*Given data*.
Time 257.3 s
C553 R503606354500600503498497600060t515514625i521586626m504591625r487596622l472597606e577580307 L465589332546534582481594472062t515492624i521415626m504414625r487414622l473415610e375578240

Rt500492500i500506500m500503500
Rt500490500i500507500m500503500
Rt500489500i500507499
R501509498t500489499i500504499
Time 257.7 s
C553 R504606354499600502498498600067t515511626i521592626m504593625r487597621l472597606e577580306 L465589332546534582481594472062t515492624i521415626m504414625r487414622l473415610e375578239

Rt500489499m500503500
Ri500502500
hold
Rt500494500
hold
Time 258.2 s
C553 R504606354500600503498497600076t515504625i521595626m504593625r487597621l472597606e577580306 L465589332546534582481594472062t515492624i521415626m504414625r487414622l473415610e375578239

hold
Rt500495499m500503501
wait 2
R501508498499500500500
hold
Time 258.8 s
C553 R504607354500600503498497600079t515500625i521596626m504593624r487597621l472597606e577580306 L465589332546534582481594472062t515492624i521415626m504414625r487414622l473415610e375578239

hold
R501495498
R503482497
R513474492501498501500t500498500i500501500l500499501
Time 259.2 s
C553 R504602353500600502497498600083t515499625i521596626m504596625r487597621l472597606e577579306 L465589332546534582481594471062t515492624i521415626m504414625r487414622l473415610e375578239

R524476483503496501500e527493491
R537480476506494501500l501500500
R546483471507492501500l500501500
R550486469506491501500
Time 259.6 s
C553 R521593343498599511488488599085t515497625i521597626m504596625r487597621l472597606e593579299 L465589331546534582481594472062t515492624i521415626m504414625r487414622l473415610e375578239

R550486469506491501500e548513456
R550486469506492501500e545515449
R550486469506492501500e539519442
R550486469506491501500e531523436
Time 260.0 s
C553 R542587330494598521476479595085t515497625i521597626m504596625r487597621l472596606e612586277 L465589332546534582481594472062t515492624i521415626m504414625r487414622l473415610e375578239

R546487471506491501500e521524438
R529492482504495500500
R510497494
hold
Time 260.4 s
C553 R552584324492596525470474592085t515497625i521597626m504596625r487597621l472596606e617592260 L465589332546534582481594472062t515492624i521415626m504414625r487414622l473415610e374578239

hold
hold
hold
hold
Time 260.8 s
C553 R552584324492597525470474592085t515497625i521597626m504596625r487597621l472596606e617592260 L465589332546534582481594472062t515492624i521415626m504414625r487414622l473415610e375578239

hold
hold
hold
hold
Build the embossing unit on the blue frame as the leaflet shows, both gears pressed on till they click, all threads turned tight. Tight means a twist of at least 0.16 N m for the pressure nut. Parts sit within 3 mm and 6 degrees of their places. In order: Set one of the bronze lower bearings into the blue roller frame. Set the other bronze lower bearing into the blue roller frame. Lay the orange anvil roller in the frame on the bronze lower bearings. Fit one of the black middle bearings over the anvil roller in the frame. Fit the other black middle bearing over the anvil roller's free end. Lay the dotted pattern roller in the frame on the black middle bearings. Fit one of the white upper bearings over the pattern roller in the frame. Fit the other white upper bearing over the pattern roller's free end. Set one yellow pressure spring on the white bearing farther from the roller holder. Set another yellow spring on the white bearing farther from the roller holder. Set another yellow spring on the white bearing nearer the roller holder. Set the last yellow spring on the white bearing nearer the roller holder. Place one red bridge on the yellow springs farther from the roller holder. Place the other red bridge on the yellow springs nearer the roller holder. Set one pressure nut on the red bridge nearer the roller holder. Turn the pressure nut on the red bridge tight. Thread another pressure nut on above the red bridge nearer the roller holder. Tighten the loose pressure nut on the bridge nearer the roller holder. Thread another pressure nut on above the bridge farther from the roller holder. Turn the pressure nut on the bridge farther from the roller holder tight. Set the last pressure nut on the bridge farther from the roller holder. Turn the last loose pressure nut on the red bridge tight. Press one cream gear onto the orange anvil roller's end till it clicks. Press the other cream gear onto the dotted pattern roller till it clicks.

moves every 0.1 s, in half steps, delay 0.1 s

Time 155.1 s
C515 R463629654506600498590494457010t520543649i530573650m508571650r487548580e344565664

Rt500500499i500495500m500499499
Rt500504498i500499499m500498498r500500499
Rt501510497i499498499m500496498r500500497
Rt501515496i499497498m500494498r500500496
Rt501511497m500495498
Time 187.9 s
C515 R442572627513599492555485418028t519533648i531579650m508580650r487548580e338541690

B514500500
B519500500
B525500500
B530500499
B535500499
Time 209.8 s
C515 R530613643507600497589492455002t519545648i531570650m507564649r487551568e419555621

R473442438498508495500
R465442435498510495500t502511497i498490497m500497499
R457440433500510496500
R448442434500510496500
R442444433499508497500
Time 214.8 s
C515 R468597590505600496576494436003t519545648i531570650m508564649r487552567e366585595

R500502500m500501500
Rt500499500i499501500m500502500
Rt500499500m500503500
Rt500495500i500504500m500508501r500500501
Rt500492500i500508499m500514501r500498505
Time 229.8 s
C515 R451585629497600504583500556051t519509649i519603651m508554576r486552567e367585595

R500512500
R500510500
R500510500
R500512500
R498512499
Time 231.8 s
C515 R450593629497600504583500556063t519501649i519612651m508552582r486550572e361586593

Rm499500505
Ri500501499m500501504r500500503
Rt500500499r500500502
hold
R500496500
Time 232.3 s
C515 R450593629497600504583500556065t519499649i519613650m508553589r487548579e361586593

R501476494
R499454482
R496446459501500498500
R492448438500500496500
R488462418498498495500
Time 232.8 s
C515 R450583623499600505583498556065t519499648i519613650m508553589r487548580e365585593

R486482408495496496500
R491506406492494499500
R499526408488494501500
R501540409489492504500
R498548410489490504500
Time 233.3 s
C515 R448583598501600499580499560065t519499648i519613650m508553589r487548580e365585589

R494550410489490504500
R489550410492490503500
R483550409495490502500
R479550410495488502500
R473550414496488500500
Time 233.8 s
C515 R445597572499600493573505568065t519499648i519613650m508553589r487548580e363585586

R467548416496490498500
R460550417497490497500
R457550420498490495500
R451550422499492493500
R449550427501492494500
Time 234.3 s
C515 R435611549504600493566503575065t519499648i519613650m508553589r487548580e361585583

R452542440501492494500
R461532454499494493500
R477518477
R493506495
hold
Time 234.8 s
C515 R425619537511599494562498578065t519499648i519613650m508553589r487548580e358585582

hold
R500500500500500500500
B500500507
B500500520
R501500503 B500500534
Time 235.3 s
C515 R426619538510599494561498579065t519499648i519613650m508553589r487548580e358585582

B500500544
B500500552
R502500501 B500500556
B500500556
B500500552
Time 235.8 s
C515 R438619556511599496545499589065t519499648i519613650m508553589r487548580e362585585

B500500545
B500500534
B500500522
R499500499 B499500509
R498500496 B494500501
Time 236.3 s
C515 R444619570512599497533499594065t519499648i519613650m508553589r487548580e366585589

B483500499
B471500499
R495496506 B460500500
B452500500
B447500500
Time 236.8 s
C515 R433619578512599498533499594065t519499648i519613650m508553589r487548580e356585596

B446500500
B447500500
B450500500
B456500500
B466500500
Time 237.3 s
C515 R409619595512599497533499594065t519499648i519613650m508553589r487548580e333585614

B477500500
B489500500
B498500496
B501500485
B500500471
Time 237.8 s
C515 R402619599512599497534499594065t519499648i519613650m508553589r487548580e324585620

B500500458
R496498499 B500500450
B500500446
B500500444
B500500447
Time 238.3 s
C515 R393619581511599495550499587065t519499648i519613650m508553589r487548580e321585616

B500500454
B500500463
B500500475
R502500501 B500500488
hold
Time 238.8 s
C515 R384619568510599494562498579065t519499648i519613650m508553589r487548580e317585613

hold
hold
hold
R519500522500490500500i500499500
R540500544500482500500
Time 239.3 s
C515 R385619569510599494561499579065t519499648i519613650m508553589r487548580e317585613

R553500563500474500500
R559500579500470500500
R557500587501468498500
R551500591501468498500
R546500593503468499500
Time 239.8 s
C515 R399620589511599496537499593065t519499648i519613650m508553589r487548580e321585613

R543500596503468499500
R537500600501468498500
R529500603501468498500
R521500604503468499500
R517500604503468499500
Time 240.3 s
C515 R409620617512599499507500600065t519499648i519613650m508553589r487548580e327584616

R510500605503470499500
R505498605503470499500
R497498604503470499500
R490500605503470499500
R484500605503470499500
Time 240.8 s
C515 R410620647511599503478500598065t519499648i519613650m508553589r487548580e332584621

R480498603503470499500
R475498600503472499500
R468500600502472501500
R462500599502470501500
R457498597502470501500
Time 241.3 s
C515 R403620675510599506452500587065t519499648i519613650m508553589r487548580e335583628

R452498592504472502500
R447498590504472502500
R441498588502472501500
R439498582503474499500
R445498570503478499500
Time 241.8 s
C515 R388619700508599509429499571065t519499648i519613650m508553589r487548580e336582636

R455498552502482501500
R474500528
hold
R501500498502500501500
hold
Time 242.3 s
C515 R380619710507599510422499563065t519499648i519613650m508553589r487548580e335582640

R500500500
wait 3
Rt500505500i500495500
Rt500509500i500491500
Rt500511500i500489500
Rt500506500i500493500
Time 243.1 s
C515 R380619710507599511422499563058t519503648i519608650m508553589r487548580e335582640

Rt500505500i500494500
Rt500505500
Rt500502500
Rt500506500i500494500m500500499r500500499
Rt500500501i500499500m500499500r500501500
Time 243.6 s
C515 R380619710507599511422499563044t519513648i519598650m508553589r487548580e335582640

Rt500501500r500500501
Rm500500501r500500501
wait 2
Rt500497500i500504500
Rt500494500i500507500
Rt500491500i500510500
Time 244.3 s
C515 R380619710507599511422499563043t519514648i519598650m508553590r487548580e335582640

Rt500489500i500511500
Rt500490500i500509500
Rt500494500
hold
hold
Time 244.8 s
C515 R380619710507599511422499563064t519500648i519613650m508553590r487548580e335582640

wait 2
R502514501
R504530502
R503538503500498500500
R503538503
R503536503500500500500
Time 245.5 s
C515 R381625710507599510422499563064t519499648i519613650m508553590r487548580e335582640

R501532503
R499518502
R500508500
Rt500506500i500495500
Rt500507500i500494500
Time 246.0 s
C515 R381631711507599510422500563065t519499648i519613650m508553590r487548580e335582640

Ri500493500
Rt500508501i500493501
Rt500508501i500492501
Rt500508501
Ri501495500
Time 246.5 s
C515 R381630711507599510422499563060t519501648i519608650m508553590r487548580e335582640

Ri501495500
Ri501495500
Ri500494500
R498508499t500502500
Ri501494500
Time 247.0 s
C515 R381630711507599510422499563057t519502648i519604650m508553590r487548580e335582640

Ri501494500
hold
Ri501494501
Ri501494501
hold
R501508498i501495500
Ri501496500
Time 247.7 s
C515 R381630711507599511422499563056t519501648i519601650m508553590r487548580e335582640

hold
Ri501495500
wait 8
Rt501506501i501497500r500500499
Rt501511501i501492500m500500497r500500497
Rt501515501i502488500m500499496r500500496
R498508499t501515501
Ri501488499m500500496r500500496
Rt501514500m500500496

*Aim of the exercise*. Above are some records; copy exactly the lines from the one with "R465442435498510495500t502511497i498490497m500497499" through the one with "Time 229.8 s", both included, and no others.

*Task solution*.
R465442435498510495500t502511497i498490497m500497499
R457440433500510496500
R448442434500510496500
R442444433499508497500
Time 214.8 s
C515 R468597590505600496576494436003t519545648i531570650m508564649r487552567e366585595

R500502500m500501500
Rt500499500i499501500m500502500
Rt500499500m500503500
Rt500495500i500504500m500508501r500500501
Rt500492500i500508499m500514501r500498505
Time 229.8 s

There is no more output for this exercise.